In addition to triggering cell mortality, the amplification of anticancer activities may also be achieved by altering the cell cycle. The analysis of cell cycle phases post-treatment was conducted using flow cytometry. T47D cells underwent a 24-hour treatment with 10 nM DOX, the half-maximal inhibitory concentration (IC50) of E. bulbosa ethanol extract, and the IC50 of 1,4-naphthoquinone. Results in Figure 6A and B indicate that there was a substantial impact on the distribution of cell cycle phases of cells treated with E. bulbosa ethanol extract (p < 0.0001).

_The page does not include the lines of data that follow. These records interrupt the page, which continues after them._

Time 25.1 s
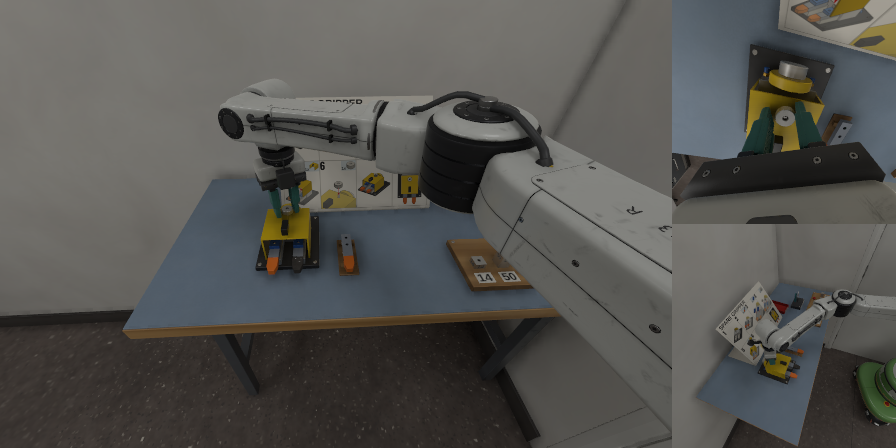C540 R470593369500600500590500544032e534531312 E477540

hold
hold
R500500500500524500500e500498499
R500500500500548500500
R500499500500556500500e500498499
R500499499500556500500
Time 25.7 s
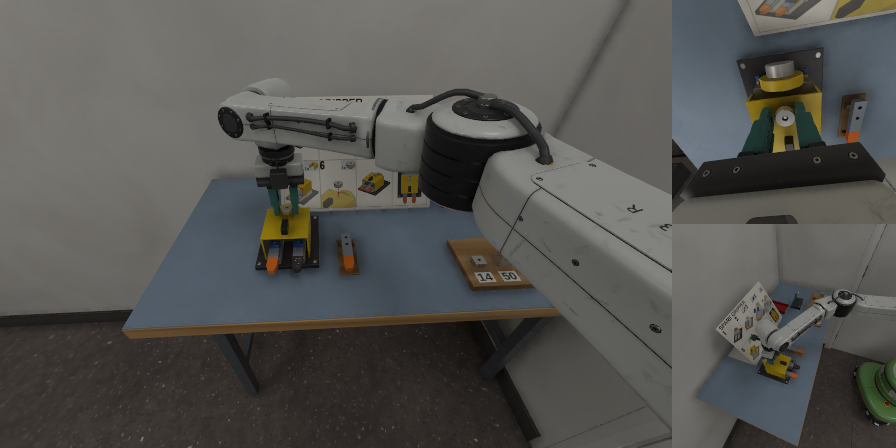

Administration of this extract resulted in an increase in the sub G1 and S phases, as well as a significant decrease in accumulation in the G2-M and G1 phases. Conversely, the administration of DOX and 1,4-naphthoquinone had no effect on the cell cycle. In Figure 6A and B, it is noted that the cell cycles of DOX and 1,4-naphthoquinone do not differ from the untreated group (p > 0.0001).

Figure 1. TLC results at UV 254 nm; S = standard 1,4-naphthoquinone; A1–A6 = Eleutherine bulbosa ethanol extract; B1–B6 = Eleutherine bulbosa water extract (A). UV 366 nm = standard 1,4-naphthoquinone; A1-A6 = Eleutherine bulbosa ethanol extract; B1–B6 = Eleutherine bulbosa water extract (B).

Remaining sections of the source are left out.